Como uma ranhura repetitiva em um disco de vinil, reitera a mesma e monótono melodia:
“Alan Woods tenta colocar a culpa do descrédito das lideranças nas alas reformistas e burocráticas. Vale ressaltar que a Esquerda Marxista, hoje no Psol, até início de 2015 compunha o Partido dos Trabalhadores (PT). Esses trotskistas não viram problemas em pedir votos para Lula e Dilma mesmo vendo no que o partido havia se transformado.
“A setorial da CMI da Grécia também deu total apoio à eleição de Tsipras, do Syriza, que se recusou a atender o apelo popular e resistir a austeridade exigida pela Troika.
De fato, de ‘burocratas e carreiristas’, Alan Woods entende muito bem”

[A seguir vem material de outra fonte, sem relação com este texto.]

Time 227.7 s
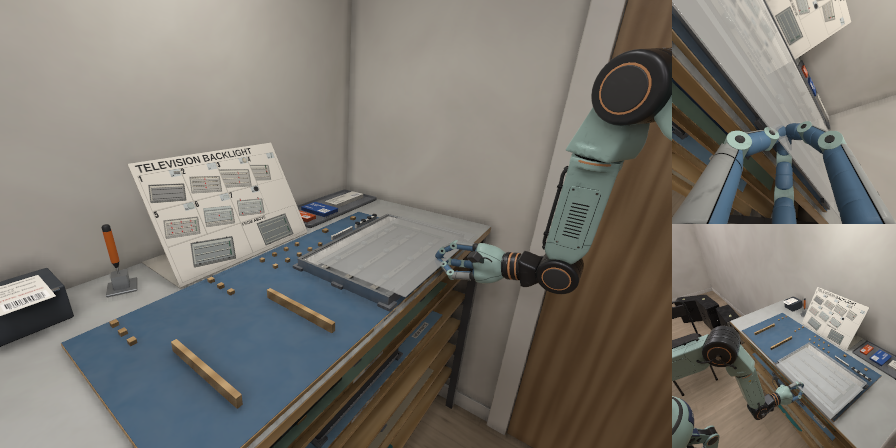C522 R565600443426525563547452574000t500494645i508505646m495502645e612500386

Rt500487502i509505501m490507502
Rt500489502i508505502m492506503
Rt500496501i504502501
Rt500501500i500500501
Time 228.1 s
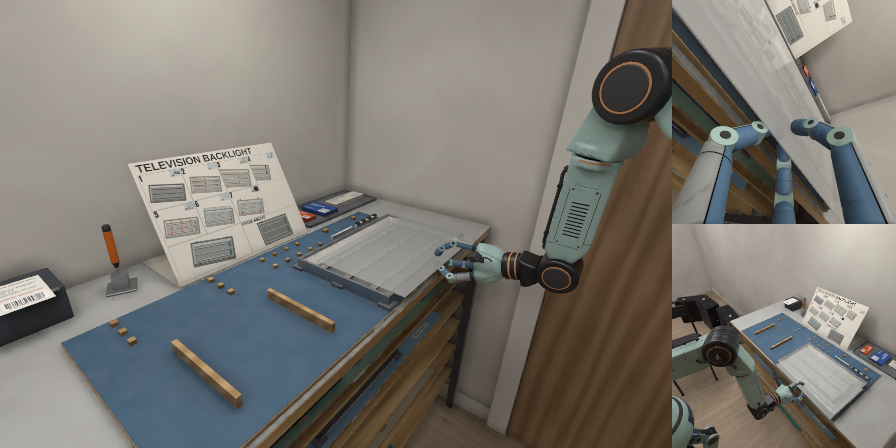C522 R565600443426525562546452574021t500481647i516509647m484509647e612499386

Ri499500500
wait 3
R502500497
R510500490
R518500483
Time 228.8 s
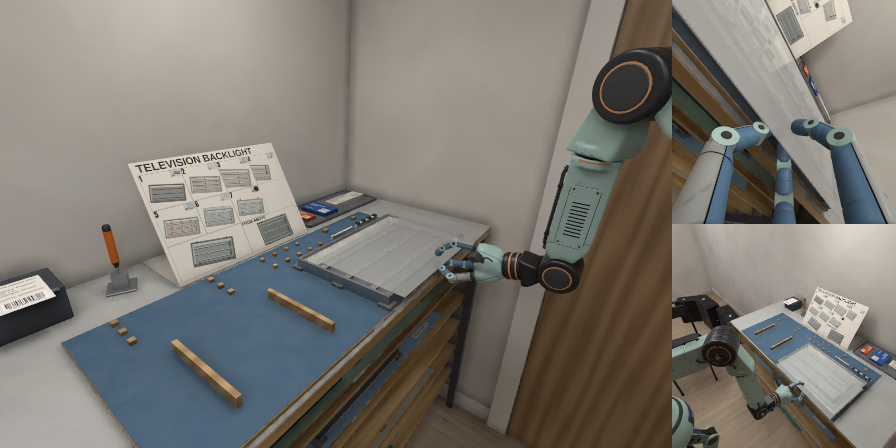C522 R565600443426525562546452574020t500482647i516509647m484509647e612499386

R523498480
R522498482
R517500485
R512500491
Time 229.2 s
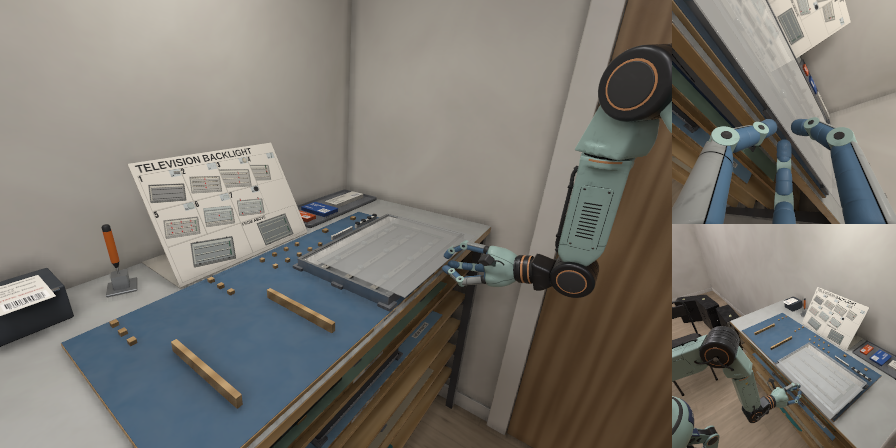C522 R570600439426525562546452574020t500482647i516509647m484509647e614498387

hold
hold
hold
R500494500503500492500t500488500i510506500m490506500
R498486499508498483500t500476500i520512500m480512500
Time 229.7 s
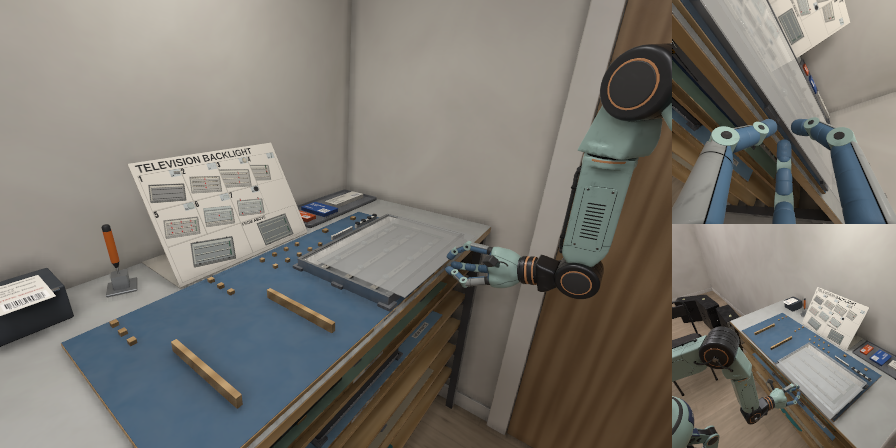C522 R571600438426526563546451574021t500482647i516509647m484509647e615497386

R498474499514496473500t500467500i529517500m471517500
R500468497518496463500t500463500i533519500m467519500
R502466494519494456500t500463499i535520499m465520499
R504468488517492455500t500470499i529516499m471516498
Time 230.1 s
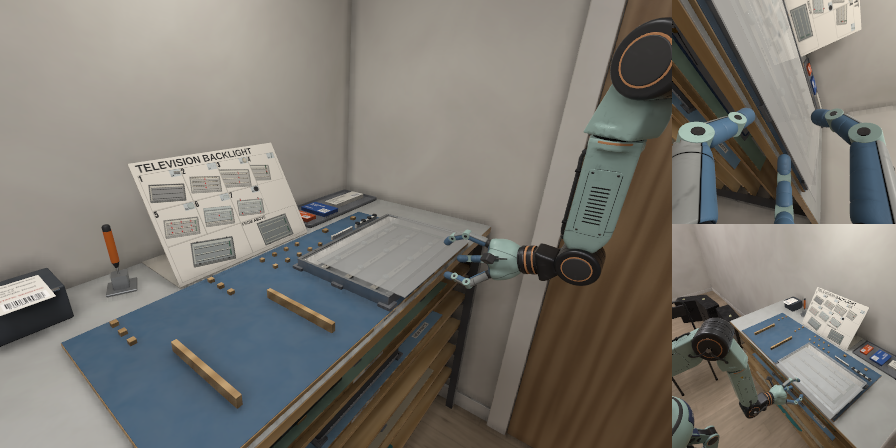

Esta é uma completa distorção da realidade. Primeiramente, nenhum membro da CMI se juntou a qualquer regime burguês, seja do PT, do Syriza ou de qualquer outro governo. O que é verdade é que em diferentes momentos os marxistas participaram em partidos de massa da classe trabalhadora em diferentes países, lutando lado a lado com as fileiras destas organizações para combater a burocracia e avançar o programa do socialismo revolucionário. Exatamente da mesma forma, os Amigos de Durruti lutaram lado a lado com os trabalhadores anarquistas da CNT contra a política traiçoeira dos dirigentes anarquistas. Os dirigentes da CNT, por outro lado, se juntaram a um governo burguês como ministros.
A participação dos marxistas nas organizações de massa do proletariado, longe de ser uma debilidade, representa, junto à sua clareza teórica e intransigência revolucionária, nossa principal força. Nossa participação nessas organizações, longe de representar participação no “regime”, baseia-se na luta implacável contra a burocracia para conquistar os trabalhadores e a juventude. Somente se pode libertar as massas da influência do reformismo estando com elas, passo a passo, na luta viva destas organizações, assinalando a cada passo que os reformistas não podem resolver os seus problemas. A recusa dos anarquistas em sujar as mãos com as organizações de massa dos trabalhadores que pretendem representar é uma mera confissão de impotência: abstencionismo estéril disfarçado sob uma fina camada de demagogia pseudorrevolucionária.
As massas devem testar os partidos e dirigentes na prática, porque não há outro meio. A massa da classe trabalhadora aprende dessa experiência prática. Não aprende dos livros, não porque careça de inteligência, como imaginam os esnobes de classe média, mas porque carece de tempo; o acesso à cultura e ao hábito da leitura não é algo automático, mas adquirido. Este processo de aproximações sucessivas é, ao mesmo tempo, dispendioso e lento, mas é o único possível. Em cada revolução – não somente a da Rússia em 1917, como também a da França no século XVIII e a da Inglaterra no século XVII – vemos processo semelhante, no qual, através da experiência, as massas revolucionárias, através de um processo de aproximações sucessivas, encontram o seu caminho até a ala mais consistentemente revolucionária. A história de cada revolução é, portanto, caracterizada pela ascensão e queda de partidos e dirigentes políticos, um processo no qual as tendências mais extremas sempre substituem as mais moderadas até que o movimento percorra o seu curso. Mas só podem testar os partidos e tendências políticas que existem realmente sob uma forma considerável; portanto, se os revolucionários estão para ganhar a direção da classe trabalhadora no calor dos acontecimentos revolucionários, não há outro meio além da construção de tal organização como parte desta luta viva, que não é nada se não for política.